Configuring Model Profiles#

Note: NIM automatically detects and selects the optimal profile for your hardware. Only configure a specific profile if you experience issues with the default deployment, such as performance problems or out-of-memory errors.

Docker Compose Deployment#

To set a specific model profile in Docker Compose, add the NIM_MODEL_PROFILE environment variable to the nim-llm service in deploy/compose/nims.yaml:

  nim-llm:
    container_name: nim-llm-ms
    image: nvcr.io/nim/nvidia/llama-3.3-nemotron-super-49b-v1.5:1.14.0
    # ... other configuration ...
    environment:
      NGC_API_KEY: ${NGC_API_KEY}
      NIM_MODEL_PROFILE: ${NIM_MODEL_PROFILE-""}  # Add this line

Then set the profile in your environment or .env file before deploying:

export NIM_MODEL_PROFILE="tensorrt_llm-h100-fp8-tp1-pp1-throughput-2330:10de-a5381c1be0b8ee66ad41e7dc7b4e6d2cffaa7a4e37ca05f57898817560b0bd2b-1"
docker compose -f deploy/compose/nims.yaml up -d

Helm Deployment#

For Helm deployments with NIM operator, configure the model profile declaratively through the model section in values.yaml:

nimOperator:
  nim-llm:
    enabled: true
    replicas: 1
    service:
      name: "nim-llm"
    image:
      repository: nvcr.io/nim/nvidia/llama-3.3-nemotron-super-49b-v1.5
      pullPolicy: IfNotPresent
      tag: "1.14.0"
    resources:
      limits:
        nvidia.com/gpu: 1
      requests:
        nvidia.com/gpu: 1
    model:
      engine: tensorrt_llm
      precision: "fp8"
      qosProfile: "throughput"
      tensorParallelism: "1"
      gpus:
        - product: "rtx6000_blackwell_sv"  # Change based on your GPU
    storage:
      pvc:
        create: true
        size: "120Gi"
        volumeAccessMode: ReadWriteOnce
        storageClass: ""
      sharedMemorySizeLimit: "16Gi"
    env:
      - name: NIM_HTTP_API_PORT
        value: "8000"
      - name: NIM_TRITON_LOG_VERBOSE
        value: "1"
      - name: NIM_SERVED_MODEL_NAME
        value: "nvidia/llama-3.3-nemotron-super-49b-v1.5"

Key profile parameters:

  • engine: tensorrt_llm (recommended) or vllm

  • precision: fp8 (faster) or bf16 (better accuracy)
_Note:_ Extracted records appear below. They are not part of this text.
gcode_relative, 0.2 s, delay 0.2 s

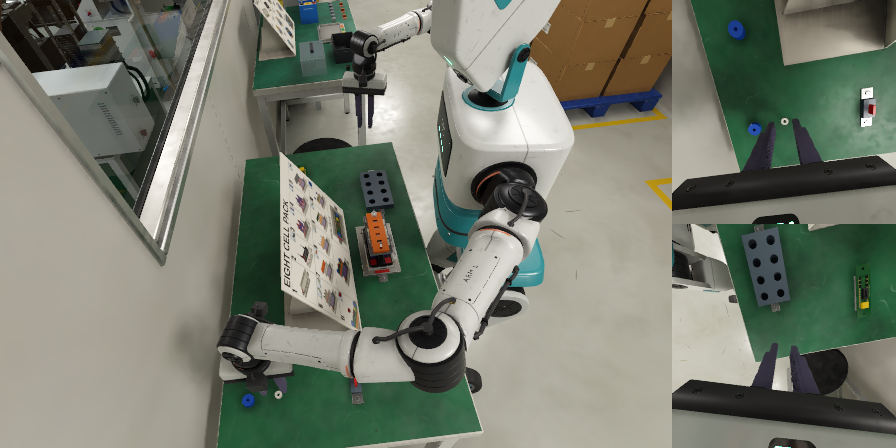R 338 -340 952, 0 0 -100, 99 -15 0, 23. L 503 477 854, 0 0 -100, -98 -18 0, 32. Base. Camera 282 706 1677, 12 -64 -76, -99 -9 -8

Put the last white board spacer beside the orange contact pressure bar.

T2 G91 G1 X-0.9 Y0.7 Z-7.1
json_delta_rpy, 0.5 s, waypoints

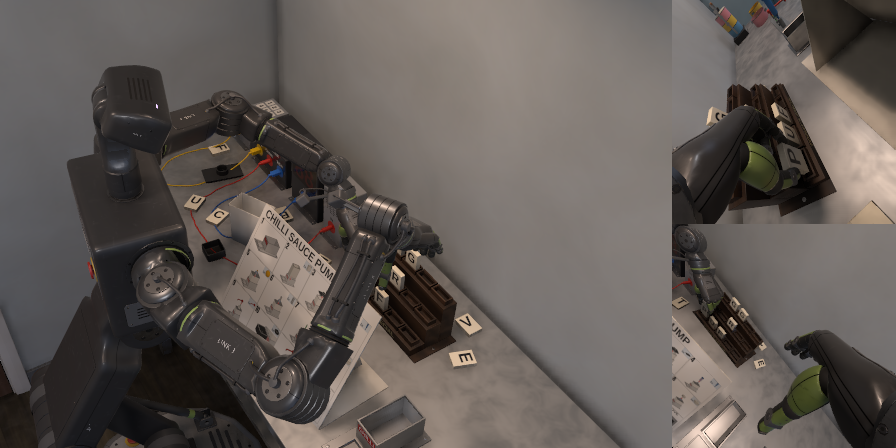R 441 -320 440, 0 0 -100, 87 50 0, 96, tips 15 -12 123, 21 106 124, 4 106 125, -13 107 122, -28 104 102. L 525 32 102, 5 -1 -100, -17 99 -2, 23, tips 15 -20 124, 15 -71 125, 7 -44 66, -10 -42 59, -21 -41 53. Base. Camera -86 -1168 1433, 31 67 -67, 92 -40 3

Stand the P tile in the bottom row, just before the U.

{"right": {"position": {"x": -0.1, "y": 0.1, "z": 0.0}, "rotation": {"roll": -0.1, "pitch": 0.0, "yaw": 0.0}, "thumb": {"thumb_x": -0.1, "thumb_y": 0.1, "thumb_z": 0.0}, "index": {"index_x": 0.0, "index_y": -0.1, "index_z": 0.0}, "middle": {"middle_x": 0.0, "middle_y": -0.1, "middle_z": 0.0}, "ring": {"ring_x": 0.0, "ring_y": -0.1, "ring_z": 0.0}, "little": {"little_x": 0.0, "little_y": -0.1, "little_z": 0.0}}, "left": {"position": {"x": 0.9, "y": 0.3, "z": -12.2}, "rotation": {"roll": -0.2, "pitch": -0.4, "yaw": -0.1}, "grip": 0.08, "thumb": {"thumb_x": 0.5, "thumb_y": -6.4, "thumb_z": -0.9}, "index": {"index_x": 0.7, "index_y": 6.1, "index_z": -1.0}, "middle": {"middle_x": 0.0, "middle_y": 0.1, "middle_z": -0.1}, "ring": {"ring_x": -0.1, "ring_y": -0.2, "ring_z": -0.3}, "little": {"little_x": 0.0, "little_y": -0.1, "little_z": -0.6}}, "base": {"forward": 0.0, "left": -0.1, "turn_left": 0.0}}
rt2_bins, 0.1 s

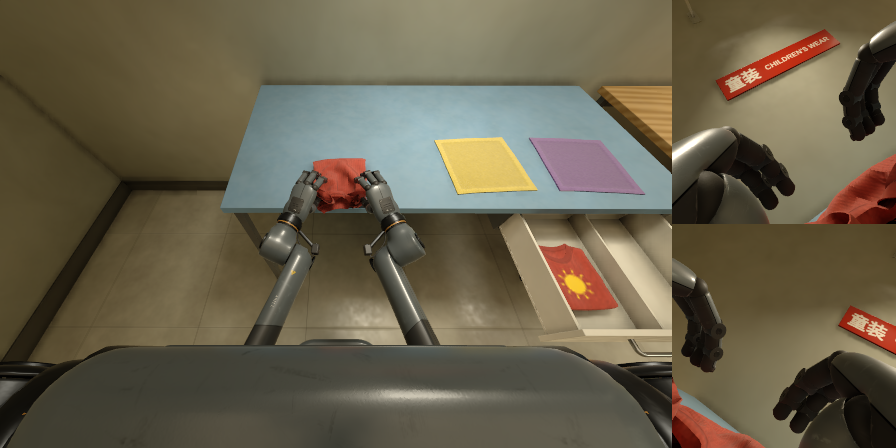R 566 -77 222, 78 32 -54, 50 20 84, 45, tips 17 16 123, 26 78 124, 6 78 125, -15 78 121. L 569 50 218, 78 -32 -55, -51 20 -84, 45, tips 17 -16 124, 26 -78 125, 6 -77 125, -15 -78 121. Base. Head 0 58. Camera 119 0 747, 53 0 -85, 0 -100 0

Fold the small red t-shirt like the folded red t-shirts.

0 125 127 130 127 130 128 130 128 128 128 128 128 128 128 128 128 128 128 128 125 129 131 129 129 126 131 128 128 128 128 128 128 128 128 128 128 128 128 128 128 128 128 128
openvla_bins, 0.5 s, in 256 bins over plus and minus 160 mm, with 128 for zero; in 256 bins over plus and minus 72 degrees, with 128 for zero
  • qosProfile: throughput (batch processing) or latency (interactive)

  • tensorParallelism: Number of GPUs (e.g., "1", "2")

  • gpus.product: GPU type (e.g., h100, h100_nvl, a100, rtx6000_blackwell_sv)

Note

The NIM operator automatically selects the optimal profile based on these parameters.

After modifying the values.yaml file, apply the changes as described in Change a Deployment.

For detailed HELM deployment instructions, see Helm Deployment Guide.